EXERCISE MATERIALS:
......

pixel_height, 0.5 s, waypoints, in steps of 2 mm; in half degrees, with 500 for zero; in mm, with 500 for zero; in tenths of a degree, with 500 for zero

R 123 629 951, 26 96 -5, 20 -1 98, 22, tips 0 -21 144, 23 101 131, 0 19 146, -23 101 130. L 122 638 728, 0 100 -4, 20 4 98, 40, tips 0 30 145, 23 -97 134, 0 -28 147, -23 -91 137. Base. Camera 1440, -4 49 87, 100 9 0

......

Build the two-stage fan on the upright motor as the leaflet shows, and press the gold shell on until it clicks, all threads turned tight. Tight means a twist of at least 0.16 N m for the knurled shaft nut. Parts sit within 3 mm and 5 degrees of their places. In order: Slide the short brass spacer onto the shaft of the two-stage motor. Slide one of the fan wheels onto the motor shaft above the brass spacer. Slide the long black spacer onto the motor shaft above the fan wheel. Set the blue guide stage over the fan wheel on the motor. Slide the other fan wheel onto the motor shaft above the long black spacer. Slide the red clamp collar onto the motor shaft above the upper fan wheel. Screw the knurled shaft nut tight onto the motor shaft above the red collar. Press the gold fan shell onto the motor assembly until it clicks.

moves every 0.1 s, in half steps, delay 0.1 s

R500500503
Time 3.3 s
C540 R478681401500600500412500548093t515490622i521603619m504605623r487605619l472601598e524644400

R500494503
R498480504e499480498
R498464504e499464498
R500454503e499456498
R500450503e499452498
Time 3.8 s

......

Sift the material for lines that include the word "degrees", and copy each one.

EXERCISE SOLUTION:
pixel_height, 0.5 s, waypoints, in steps of 2 mm; in half degrees, with 500 for zero; in mm, with 500 for zero; in tenths of a degree, with 500 for zero
Build the two-stage fan on the upright motor as the leaflet shows, and press the gold shell on until it clicks, all threads turned tight. Tight means a twist of at least 0.16 N m for the knurled shaft nut. Parts sit within 3 mm and 5 degrees of their places. In order: Slide the short brass spacer onto the shaft of the two-stage motor. Slide one of the fan wheels onto the motor shaft above the brass spacer. Slide the long black spacer onto the motor shaft above the fan wheel. Set the blue guide stage over the fan wheel on the motor. Slide the other fan wheel onto the motor shaft above the long black spacer. Slide the red clamp collar onto the motor shaft above the upper fan wheel. Screw the knurled shaft nut tight onto the motor shaft above the red collar. Press the gold fan shell onto the motor assembly until it clicks.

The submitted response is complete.